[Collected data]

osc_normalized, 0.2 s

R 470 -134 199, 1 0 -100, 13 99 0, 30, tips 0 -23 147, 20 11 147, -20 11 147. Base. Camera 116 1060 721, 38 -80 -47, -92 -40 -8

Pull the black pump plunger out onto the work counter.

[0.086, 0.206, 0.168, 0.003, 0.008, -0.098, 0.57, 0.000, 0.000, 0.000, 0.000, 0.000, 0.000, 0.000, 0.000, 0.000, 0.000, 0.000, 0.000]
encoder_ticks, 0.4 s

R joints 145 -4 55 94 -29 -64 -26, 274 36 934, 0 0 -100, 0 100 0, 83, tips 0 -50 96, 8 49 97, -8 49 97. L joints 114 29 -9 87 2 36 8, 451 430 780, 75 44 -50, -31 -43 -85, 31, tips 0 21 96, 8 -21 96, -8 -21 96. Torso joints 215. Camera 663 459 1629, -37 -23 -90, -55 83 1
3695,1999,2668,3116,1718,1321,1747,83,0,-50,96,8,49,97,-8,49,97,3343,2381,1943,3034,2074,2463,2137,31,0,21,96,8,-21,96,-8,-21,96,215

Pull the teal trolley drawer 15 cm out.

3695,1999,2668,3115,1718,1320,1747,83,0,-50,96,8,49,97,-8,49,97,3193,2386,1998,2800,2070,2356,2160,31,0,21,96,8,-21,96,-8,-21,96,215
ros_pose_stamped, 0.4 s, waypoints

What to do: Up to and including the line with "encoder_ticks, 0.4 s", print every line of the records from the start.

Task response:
osc_normalized, 0.2 s

R 470 -134 199, 1 0 -100, 13 99 0, 30, tips 0 -23 147, 20 11 147, -20 11 147. Base. Camera 116 1060 721, 38 -80 -47, -92 -40 -8

Pull the black pump plunger out onto the work counter.

[0.086, 0.206, 0.168, 0.003, 0.008, -0.098, 0.57, 0.000, 0.000, 0.000, 0.000, 0.000, 0.000, 0.000, 0.000, 0.000, 0.000, 0.000, 0.000]
encoder_ticks, 0.4 s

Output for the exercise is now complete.